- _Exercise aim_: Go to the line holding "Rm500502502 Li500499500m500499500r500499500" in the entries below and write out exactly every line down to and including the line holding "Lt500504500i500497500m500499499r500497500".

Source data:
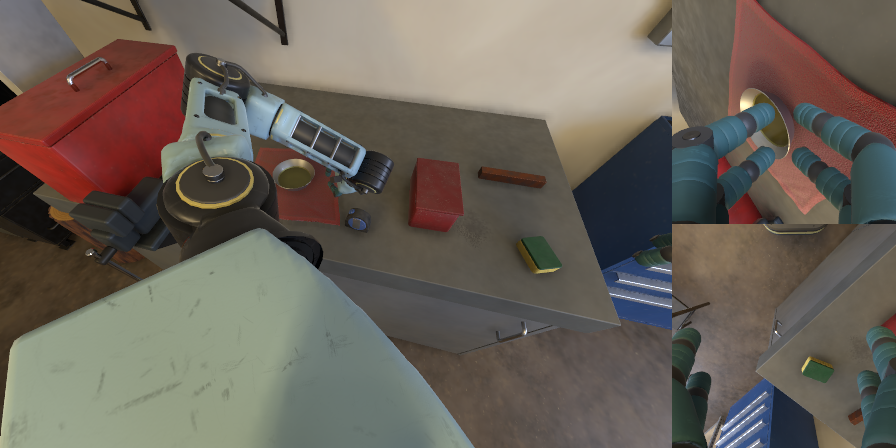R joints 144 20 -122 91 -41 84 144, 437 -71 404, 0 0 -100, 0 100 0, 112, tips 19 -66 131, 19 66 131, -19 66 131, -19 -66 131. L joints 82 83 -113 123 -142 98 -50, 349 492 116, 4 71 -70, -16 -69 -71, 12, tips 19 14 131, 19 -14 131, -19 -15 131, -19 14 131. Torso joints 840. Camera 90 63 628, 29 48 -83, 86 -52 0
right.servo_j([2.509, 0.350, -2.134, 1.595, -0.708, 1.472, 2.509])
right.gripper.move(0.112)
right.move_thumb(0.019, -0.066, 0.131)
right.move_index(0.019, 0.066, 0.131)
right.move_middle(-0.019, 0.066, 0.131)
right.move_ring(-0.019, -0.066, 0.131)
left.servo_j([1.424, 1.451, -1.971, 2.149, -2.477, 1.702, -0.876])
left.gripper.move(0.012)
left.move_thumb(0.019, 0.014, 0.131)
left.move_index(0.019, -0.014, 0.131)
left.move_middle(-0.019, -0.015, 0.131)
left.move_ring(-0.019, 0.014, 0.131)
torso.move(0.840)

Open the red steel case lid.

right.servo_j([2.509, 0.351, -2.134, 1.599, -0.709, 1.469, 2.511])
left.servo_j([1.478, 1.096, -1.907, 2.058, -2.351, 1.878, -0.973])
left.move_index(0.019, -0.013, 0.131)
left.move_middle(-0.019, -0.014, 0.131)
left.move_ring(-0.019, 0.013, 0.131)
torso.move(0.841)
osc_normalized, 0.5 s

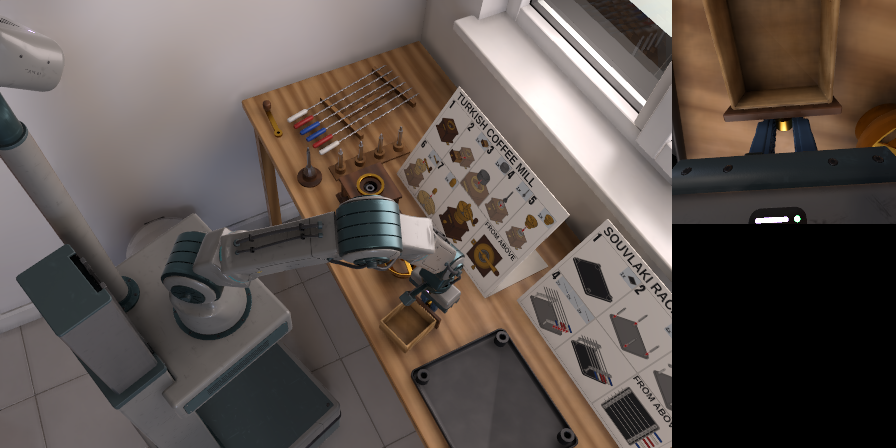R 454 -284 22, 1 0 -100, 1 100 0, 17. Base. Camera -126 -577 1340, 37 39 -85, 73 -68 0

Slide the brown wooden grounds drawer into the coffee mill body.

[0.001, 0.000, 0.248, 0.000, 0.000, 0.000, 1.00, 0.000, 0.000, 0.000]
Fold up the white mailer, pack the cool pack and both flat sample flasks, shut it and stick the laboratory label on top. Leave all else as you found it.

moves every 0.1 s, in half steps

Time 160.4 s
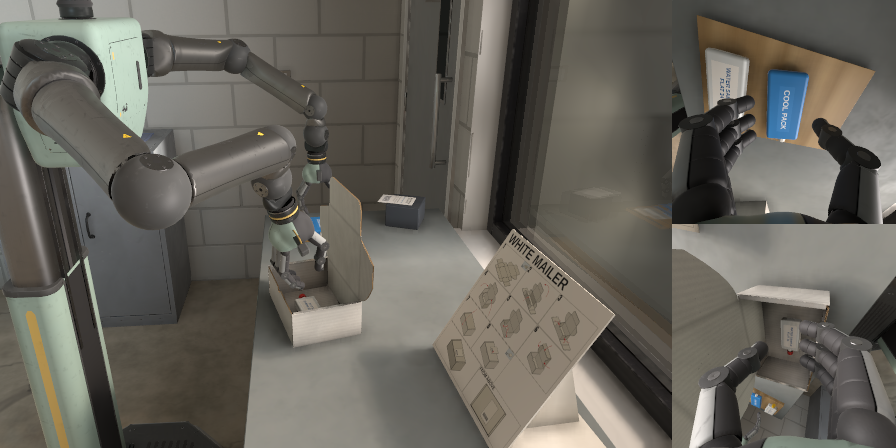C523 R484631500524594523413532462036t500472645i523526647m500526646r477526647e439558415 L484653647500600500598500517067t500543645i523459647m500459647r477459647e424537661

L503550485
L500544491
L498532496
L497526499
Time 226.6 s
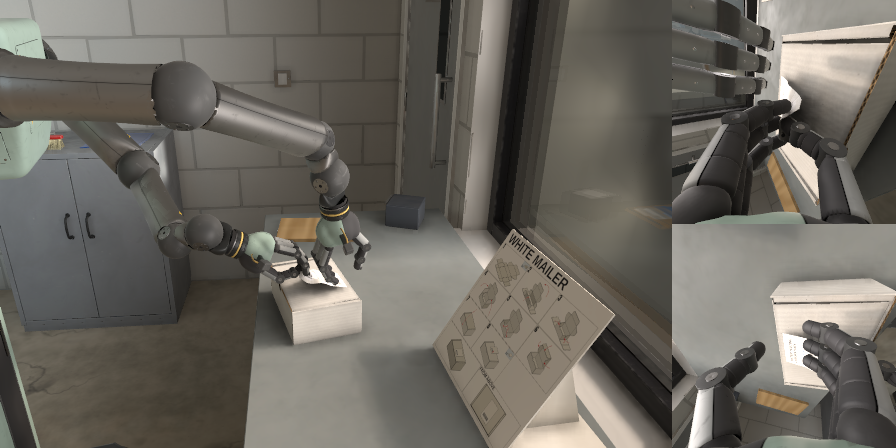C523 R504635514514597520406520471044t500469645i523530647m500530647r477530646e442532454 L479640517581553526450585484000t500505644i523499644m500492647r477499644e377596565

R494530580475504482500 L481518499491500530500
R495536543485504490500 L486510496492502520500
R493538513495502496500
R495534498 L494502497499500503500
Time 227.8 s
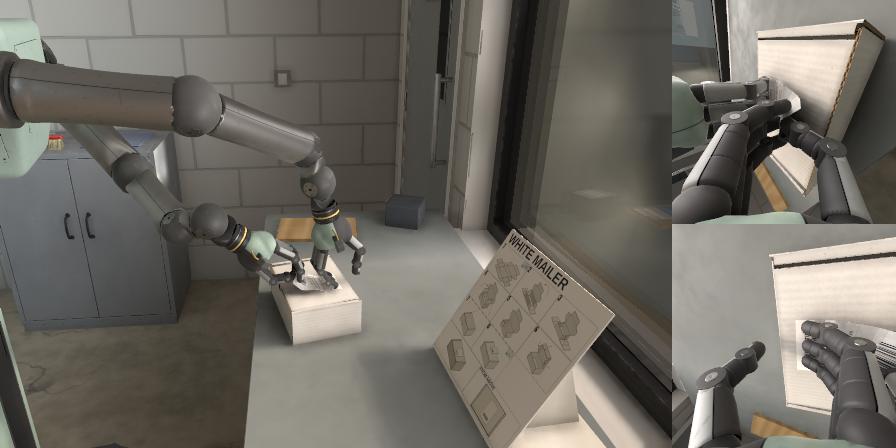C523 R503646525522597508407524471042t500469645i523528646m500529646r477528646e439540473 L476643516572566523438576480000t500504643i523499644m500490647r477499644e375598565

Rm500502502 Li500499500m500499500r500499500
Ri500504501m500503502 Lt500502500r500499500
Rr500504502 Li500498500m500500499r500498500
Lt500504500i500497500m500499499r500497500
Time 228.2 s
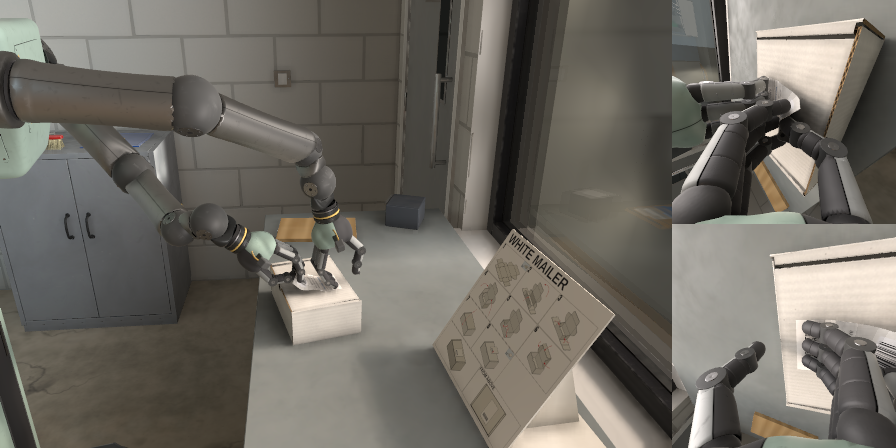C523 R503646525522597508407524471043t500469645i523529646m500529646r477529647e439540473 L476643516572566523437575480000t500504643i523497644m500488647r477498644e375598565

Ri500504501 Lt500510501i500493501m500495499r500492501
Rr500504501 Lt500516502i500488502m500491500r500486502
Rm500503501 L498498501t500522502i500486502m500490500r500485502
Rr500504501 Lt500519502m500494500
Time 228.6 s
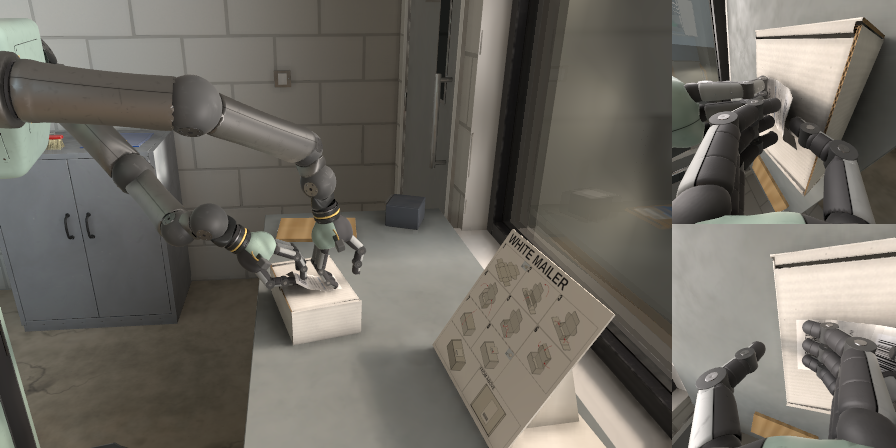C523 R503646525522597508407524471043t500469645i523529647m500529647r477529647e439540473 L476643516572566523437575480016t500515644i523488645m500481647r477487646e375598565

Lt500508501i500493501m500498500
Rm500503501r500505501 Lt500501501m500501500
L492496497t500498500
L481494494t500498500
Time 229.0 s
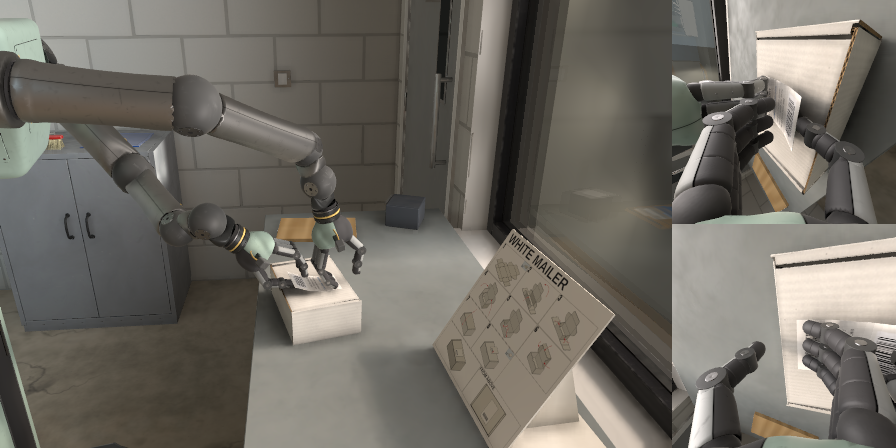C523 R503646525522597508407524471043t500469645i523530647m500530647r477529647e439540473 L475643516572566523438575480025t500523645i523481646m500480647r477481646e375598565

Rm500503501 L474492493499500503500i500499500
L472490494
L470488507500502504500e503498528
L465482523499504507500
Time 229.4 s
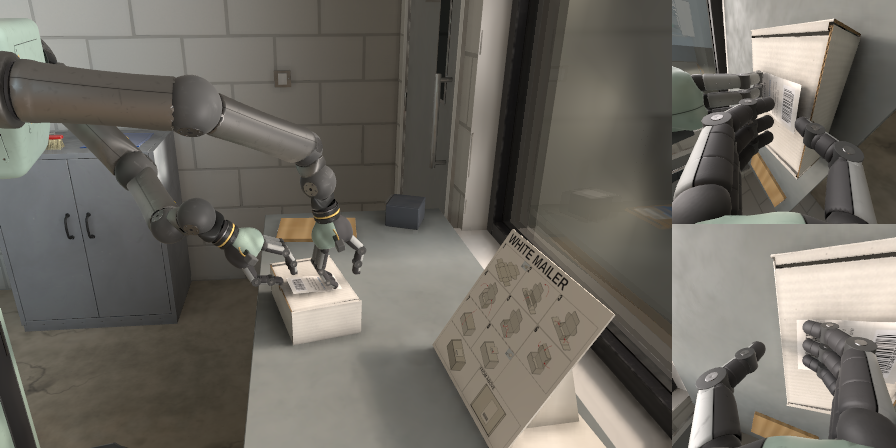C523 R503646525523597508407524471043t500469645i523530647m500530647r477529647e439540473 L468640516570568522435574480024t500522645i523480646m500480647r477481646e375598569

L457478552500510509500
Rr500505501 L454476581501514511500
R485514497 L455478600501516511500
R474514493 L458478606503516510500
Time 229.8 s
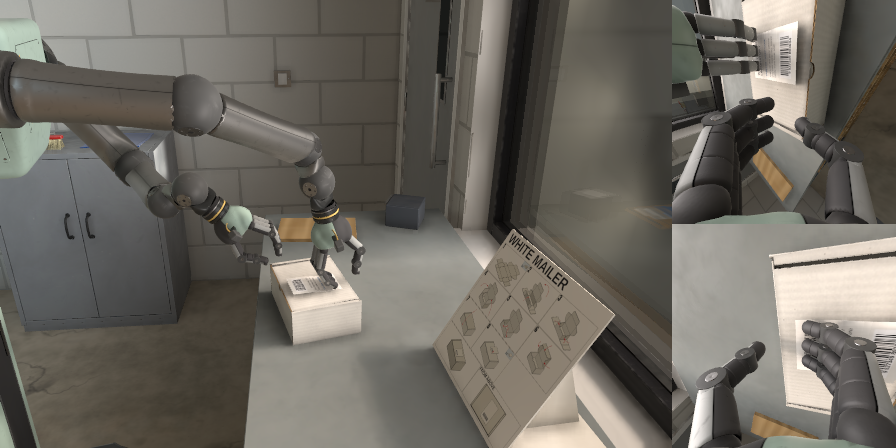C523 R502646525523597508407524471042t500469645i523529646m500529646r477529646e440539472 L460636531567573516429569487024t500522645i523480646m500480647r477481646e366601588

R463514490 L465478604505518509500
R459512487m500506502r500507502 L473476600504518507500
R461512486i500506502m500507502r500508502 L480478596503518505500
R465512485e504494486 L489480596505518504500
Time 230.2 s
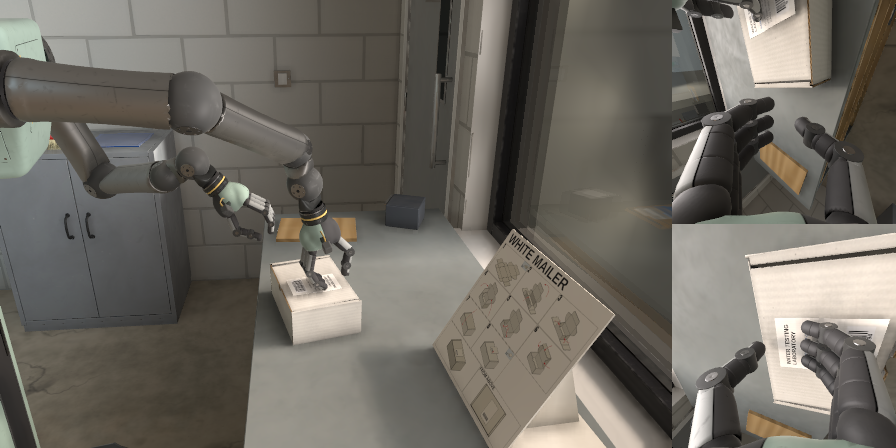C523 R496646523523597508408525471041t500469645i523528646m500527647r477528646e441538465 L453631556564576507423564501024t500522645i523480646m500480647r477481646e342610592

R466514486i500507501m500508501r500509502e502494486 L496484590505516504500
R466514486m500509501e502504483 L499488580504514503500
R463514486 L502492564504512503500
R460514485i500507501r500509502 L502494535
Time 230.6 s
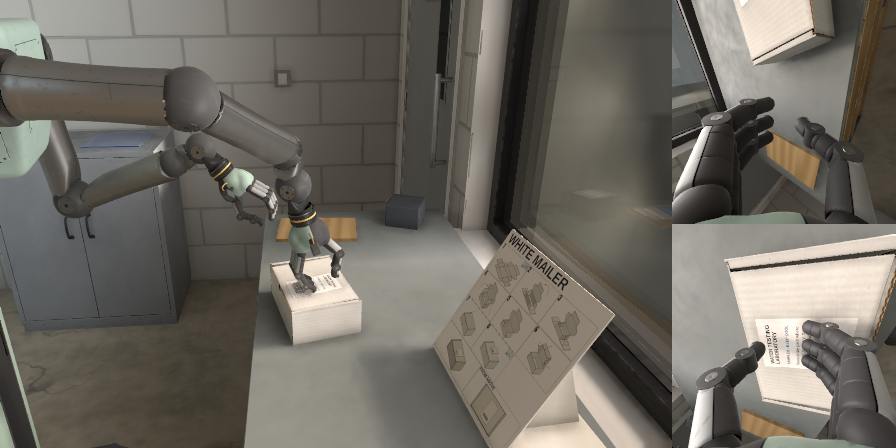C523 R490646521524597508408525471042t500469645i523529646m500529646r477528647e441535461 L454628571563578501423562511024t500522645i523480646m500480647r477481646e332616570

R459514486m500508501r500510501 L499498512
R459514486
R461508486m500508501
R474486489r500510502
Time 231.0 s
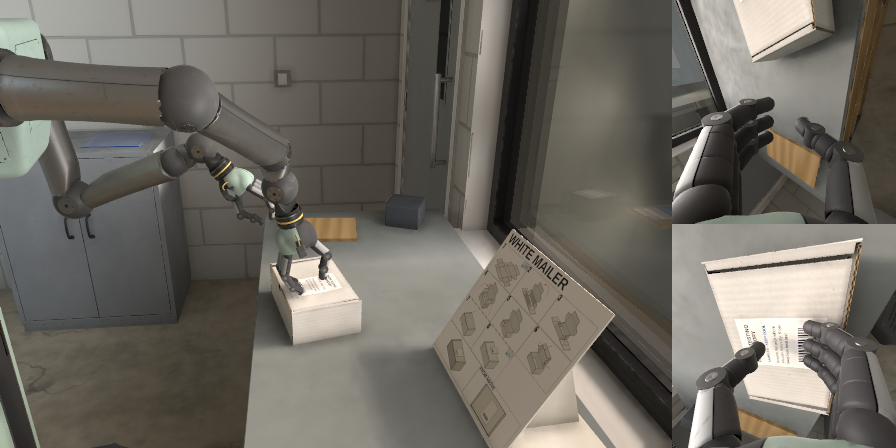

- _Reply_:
Rm500502502 Li500499500m500499500r500499500
Ri500504501m500503502 Lt500502500r500499500
Rr500504502 Li500498500m500500499r500498500
Lt500504500i500497500m500499499r500497500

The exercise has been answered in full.